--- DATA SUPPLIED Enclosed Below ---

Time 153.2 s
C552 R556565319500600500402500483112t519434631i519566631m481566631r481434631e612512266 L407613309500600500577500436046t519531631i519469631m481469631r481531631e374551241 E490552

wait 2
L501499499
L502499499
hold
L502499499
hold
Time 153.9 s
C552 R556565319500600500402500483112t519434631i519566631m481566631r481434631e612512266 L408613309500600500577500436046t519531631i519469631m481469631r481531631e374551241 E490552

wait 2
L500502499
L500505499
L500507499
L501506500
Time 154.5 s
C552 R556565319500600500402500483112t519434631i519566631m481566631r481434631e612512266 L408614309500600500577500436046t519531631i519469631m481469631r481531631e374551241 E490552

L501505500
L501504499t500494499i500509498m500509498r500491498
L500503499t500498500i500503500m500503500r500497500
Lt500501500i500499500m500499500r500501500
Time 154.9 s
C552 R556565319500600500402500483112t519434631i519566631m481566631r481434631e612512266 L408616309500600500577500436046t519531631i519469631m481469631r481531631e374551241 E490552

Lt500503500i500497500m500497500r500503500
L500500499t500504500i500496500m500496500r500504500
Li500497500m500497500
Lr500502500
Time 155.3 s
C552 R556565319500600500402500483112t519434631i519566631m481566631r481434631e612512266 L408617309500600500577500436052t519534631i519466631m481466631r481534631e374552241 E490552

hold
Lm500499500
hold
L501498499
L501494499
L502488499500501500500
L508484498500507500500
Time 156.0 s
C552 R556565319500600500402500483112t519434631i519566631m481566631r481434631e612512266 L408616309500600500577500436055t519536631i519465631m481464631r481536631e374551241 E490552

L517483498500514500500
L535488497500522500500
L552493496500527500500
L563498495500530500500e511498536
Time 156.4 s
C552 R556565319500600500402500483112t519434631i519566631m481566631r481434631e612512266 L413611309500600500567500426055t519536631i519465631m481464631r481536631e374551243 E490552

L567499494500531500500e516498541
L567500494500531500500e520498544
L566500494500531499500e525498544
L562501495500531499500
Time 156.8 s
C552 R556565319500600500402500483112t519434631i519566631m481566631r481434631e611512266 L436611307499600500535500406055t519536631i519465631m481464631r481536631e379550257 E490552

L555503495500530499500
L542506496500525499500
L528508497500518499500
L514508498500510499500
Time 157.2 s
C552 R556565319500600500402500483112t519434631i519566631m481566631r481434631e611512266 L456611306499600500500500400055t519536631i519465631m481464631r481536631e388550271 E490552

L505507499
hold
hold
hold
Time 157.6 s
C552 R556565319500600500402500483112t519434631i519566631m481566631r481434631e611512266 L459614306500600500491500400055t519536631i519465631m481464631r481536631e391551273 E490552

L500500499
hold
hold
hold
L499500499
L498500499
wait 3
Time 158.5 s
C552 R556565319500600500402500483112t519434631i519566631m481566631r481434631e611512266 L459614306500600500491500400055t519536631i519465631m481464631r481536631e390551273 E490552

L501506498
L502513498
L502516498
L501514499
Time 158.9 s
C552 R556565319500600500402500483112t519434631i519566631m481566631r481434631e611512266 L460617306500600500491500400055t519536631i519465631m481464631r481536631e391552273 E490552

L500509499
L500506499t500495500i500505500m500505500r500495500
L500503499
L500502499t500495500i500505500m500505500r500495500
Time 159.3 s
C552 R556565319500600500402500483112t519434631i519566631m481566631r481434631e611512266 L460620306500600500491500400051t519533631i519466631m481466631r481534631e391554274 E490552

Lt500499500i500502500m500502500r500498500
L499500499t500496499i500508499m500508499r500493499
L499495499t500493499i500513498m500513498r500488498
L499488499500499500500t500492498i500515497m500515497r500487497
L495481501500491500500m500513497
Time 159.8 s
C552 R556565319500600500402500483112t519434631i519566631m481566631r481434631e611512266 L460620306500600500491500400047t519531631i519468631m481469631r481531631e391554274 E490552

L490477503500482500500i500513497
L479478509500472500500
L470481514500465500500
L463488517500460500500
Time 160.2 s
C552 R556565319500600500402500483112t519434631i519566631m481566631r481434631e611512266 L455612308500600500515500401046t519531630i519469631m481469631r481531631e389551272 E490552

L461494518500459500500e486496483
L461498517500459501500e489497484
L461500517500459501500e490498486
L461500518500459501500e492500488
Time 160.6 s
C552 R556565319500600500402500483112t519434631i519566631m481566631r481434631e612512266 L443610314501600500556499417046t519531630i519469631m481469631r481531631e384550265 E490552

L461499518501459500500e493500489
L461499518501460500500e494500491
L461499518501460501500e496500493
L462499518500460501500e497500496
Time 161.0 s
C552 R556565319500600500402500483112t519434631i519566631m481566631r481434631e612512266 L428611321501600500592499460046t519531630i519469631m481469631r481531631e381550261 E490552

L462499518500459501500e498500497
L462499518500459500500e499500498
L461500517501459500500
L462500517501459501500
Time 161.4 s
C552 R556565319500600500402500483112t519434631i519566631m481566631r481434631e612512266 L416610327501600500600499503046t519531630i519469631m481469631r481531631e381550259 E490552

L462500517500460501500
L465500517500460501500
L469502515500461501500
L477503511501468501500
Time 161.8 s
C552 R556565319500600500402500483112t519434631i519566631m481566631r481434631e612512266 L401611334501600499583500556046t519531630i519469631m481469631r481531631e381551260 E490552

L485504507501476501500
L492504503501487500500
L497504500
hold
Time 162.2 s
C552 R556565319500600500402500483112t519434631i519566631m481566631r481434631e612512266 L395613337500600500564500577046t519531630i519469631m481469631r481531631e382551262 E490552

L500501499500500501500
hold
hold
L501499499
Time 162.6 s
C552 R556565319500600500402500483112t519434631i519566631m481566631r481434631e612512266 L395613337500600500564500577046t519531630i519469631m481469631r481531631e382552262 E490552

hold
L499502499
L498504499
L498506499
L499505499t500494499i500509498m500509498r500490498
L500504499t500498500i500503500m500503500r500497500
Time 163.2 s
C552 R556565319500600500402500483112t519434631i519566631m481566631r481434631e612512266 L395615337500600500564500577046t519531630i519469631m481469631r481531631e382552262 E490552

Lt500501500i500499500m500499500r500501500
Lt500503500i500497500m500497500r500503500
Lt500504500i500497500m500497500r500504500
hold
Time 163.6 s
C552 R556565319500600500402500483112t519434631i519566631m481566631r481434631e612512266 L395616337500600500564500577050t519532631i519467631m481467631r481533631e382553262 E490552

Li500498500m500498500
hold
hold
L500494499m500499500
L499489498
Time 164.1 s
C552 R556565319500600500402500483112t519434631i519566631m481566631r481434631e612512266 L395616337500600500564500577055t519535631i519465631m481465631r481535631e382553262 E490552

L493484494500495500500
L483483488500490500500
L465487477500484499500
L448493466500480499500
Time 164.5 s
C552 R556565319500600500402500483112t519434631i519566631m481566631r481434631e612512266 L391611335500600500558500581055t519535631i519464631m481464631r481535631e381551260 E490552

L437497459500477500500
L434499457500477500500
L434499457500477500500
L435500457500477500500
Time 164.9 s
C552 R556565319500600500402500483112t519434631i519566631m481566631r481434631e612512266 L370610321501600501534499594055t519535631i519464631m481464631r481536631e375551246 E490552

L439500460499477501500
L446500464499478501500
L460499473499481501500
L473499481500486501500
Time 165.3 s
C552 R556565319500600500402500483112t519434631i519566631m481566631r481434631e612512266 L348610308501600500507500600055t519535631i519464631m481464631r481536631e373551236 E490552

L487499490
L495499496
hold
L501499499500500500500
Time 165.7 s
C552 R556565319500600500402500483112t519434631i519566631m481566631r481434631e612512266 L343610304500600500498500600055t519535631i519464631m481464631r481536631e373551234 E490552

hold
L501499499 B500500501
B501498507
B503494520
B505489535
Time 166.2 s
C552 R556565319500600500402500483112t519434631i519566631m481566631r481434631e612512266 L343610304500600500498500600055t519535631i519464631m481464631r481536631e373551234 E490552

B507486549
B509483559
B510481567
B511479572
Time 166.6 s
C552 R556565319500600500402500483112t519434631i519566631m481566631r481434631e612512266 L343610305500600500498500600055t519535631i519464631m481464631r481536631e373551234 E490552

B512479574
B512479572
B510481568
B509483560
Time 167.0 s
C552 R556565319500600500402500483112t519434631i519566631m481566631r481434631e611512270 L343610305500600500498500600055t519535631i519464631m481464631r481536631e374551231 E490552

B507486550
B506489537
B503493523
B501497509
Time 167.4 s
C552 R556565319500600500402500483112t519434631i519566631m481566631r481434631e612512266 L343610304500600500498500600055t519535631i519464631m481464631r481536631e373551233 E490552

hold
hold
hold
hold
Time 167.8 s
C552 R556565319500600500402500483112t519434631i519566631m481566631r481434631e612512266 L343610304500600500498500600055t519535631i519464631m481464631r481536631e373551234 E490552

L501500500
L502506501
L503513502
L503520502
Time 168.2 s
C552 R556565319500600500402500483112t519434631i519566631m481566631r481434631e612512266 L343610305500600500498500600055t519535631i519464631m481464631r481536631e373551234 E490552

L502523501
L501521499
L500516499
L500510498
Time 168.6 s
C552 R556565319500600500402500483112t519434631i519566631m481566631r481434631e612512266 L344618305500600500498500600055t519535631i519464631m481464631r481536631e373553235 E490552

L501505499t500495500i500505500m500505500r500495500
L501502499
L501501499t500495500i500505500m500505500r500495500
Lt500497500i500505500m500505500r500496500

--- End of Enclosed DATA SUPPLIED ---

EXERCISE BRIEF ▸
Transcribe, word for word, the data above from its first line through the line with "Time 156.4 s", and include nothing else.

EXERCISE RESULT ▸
Time 153.2 s
C552 R556565319500600500402500483112t519434631i519566631m481566631r481434631e612512266 L407613309500600500577500436046t519531631i519469631m481469631r481531631e374551241 E490552

wait 2
L501499499
L502499499
hold
L502499499
hold
Time 153.9 s
C552 R556565319500600500402500483112t519434631i519566631m481566631r481434631e612512266 L408613309500600500577500436046t519531631i519469631m481469631r481531631e374551241 E490552

wait 2
L500502499
L500505499
L500507499
L501506500
Time 154.5 s
C552 R556565319500600500402500483112t519434631i519566631m481566631r481434631e612512266 L408614309500600500577500436046t519531631i519469631m481469631r481531631e374551241 E490552

L501505500
L501504499t500494499i500509498m500509498r500491498
L500503499t500498500i500503500m500503500r500497500
Lt500501500i500499500m500499500r500501500
Time 154.9 s
C552 R556565319500600500402500483112t519434631i519566631m481566631r481434631e612512266 L408616309500600500577500436046t519531631i519469631m481469631r481531631e374551241 E490552

Lt500503500i500497500m500497500r500503500
L500500499t500504500i500496500m500496500r500504500
Li500497500m500497500
Lr500502500
Time 155.3 s
C552 R556565319500600500402500483112t519434631i519566631m481566631r481434631e612512266 L408617309500600500577500436052t519534631i519466631m481466631r481534631e374552241 E490552

hold
Lm500499500
hold
L501498499
L501494499
L502488499500501500500
L508484498500507500500
Time 156.0 s
C552 R556565319500600500402500483112t519434631i519566631m481566631r481434631e612512266 L408616309500600500577500436055t519536631i519465631m481464631r481536631e374551241 E490552

L517483498500514500500
L535488497500522500500
L552493496500527500500
L563498495500530500500e511498536
Time 156.4 s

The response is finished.